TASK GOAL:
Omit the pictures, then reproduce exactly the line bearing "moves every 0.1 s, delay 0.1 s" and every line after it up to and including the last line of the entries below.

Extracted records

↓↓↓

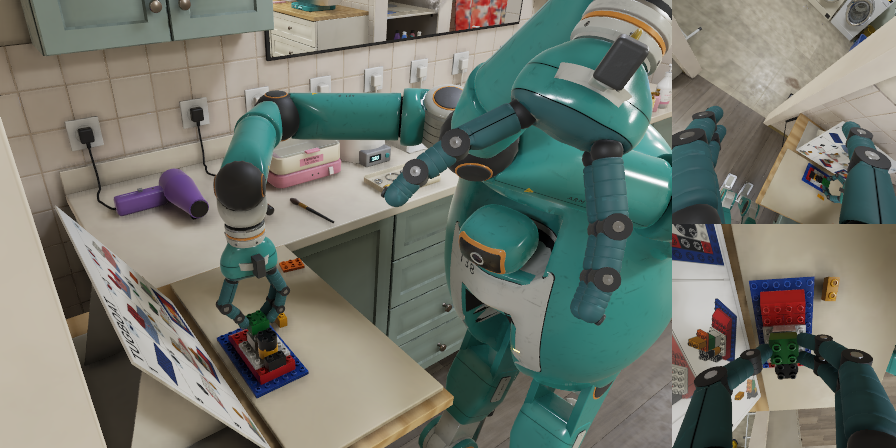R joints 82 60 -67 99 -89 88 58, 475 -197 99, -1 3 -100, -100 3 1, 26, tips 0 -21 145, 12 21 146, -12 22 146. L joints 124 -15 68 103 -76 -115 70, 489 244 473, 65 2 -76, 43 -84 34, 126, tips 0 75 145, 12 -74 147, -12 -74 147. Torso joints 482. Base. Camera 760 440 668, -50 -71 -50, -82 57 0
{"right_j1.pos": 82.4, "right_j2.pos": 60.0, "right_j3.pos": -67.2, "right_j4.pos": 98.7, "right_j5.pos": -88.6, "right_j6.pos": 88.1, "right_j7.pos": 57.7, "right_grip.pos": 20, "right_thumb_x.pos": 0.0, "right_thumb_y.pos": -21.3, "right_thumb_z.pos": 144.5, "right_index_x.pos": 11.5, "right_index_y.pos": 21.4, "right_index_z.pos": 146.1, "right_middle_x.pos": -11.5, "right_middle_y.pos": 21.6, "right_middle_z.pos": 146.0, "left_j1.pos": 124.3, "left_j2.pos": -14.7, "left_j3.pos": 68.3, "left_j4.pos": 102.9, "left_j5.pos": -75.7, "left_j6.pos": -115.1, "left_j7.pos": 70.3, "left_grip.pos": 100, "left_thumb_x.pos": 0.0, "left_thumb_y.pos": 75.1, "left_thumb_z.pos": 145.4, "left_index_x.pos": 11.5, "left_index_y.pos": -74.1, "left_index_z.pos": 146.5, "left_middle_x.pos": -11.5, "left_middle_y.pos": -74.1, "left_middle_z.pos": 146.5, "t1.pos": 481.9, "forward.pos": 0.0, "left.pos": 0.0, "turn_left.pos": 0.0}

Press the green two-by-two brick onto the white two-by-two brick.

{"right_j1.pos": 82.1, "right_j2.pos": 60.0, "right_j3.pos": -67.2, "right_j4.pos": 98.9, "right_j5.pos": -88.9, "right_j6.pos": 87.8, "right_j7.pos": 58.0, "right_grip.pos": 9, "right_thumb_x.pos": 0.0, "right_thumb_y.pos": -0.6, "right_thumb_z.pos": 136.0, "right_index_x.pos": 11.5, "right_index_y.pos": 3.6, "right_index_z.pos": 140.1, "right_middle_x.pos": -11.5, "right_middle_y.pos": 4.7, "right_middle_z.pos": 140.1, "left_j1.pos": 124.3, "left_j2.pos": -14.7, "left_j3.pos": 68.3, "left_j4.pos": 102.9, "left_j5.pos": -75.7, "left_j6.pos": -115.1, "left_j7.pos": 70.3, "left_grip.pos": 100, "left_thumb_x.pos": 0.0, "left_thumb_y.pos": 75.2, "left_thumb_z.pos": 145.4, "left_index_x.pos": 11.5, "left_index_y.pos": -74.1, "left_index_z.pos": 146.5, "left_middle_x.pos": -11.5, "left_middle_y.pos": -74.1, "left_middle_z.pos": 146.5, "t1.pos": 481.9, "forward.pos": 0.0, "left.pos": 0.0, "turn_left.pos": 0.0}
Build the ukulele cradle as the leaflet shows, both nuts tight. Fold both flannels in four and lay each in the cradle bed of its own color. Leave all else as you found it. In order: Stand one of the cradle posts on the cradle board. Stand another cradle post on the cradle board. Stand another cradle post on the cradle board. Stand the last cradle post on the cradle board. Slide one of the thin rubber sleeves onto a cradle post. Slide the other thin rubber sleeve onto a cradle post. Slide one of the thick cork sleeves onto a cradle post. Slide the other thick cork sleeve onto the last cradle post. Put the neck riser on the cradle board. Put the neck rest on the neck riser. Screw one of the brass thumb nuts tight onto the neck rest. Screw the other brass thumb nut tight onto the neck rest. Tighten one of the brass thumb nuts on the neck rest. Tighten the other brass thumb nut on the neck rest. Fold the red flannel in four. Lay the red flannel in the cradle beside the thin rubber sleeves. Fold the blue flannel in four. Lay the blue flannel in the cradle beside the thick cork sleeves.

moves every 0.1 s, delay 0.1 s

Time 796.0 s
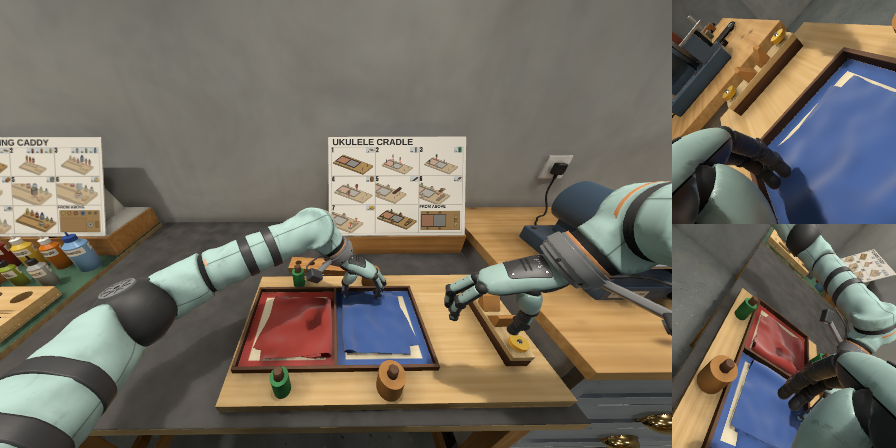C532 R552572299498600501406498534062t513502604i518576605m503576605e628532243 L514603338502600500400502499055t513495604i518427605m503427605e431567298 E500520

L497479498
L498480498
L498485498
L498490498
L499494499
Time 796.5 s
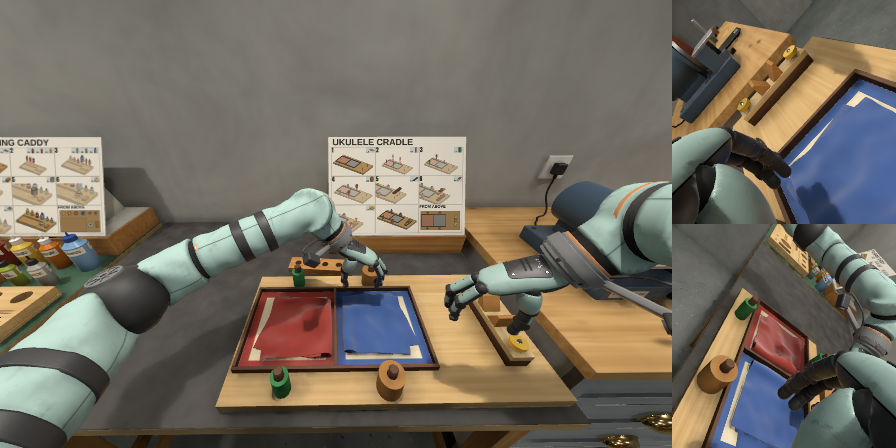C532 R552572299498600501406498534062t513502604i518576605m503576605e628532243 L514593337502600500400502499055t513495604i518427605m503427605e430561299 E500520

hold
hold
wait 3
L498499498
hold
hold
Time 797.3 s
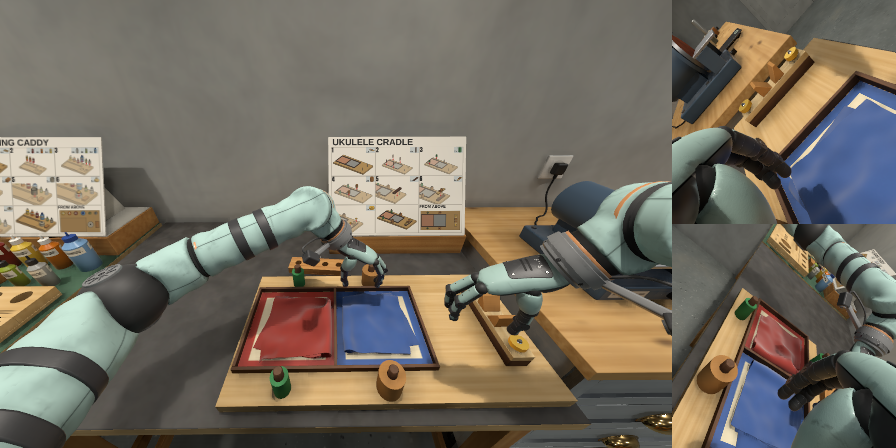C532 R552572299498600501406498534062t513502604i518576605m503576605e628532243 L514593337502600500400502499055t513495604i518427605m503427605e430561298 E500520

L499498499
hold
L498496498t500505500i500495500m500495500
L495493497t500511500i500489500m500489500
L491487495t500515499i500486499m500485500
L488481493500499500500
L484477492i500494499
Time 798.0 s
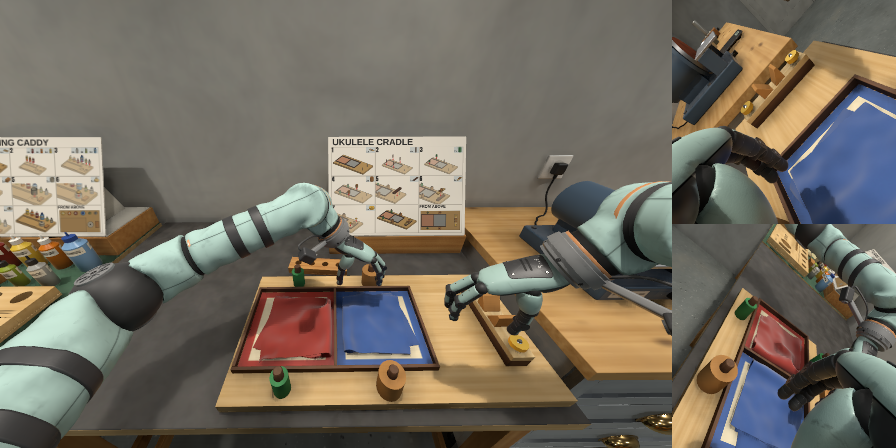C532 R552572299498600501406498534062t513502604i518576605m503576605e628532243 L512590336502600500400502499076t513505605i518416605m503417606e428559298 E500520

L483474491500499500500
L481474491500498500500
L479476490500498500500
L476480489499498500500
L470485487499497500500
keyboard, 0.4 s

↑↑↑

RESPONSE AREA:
moves every 0.1 s, delay 0.1 s

Time 796.0 s
C532 R552572299498600501406498534062t513502604i518576605m503576605e628532243 L514603338502600500400502499055t513495604i518427605m503427605e431567298 E500520

L497479498
L498480498
L498485498
L498490498
L499494499
Time 796.5 s
C532 R552572299498600501406498534062t513502604i518576605m503576605e628532243 L514593337502600500400502499055t513495604i518427605m503427605e430561299 E500520

hold
hold
wait 3
L498499498
hold
hold
Time 797.3 s
C532 R552572299498600501406498534062t513502604i518576605m503576605e628532243 L514593337502600500400502499055t513495604i518427605m503427605e430561298 E500520

L499498499
hold
L498496498t500505500i500495500m500495500
L495493497t500511500i500489500m500489500
L491487495t500515499i500486499m500485500
L488481493500499500500
L484477492i500494499
Time 798.0 s
C532 R552572299498600501406498534062t513502604i518576605m503576605e628532243 L512590336502600500400502499076t513505605i518416605m503417606e428559298 E500520

L483474491500499500500
L481474491500498500500
L479476490500498500500
L476480489499498500500
L470485487499497500500
keyboard, 0.4 s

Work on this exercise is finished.